Art. 11. A proposta de AEE, prevista no projeto pedagógico do
centro de Atendimento Educacional Especializado público ou privado
sem fins lucrativos, conveniado para essa finalidade, deve ser
aprovada pela respectiva Secretaria de Educação ou órgão
equivalente, contemplando a organização disposta no artigo 10 desta
Resolução.
Parágrafo único.

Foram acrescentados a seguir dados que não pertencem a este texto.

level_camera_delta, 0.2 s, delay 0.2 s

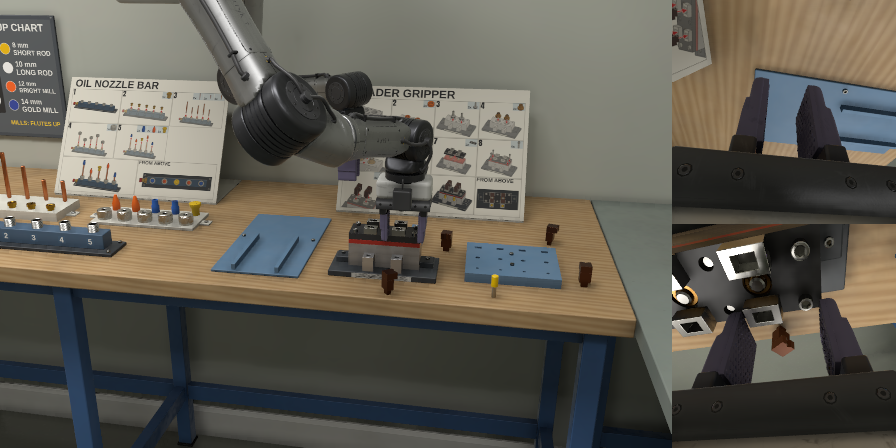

Os centros de Atendimento Educacional
Especializado devem cumprir as exigências legais estabelecidas pelo
Conselho de Educação do respectivo sistema de ensino, quanto ao seu
credenciamento, autorização de funcionamento e organização, em
consonância com as orientações preconizadas nestas Diretrizes
Operacionais.
Art. 12. Para atuação no AEE, o professor deve ter formação inicial
que o habilite para o exercício da docência e formação específica para
a Educação Especial.
Art. 13. São atribuições do professor do Atendimento Educacional
Especializado:
263
I – identificar, elaborar, produzir e organizar serviços, recursos
pedagógicos, de acessibilidade e estratégias considerando as
necessidades específicas dos alunos público-alvo da Educação
Especial;
II – elaborar e executar plano de Atendimento Educacional
Especializado, avaliando a funcionalidade e a aplicabilidade dos
recursos pedagógicos e de acessibilidade;
III – organizar o tipo e o número de atendimentos aos alunos na
sala de recursos multifuncionais;
IV – acompanhar a funcionalidade e a aplicabilidade dos recursos
pedagógicos e de acessibilidade na sala de aula comum do ensino
regular, bem como em outros ambientes da escola;
V – estabelecer parcerias com as áreas intersetoriais na elaboração
de estratégias e na disponibilização de recursos de acessibilidade;
VI – orientar professores e famílias sobre os recursos pedagógicos
e de acessibilidade utilizados pelo aluno;
VII – ensinar e usar a tecnologia assistiva de forma a ampliar
habilidades funcionais dos alunos, promovendo autonomia e
participação;
VIII – estabelecer articulação com os professores da sala de aula
comum, visando à disponibilização dos serviços, dos recursos
pedagógicos e de acessibilidade e das estratégias que promovem a
participação dos alunos nas atividades escolares.
264
Art. 14. Esta Resolução entrará em vigor na data de sua
publicação, revogadas as disposições em contrário.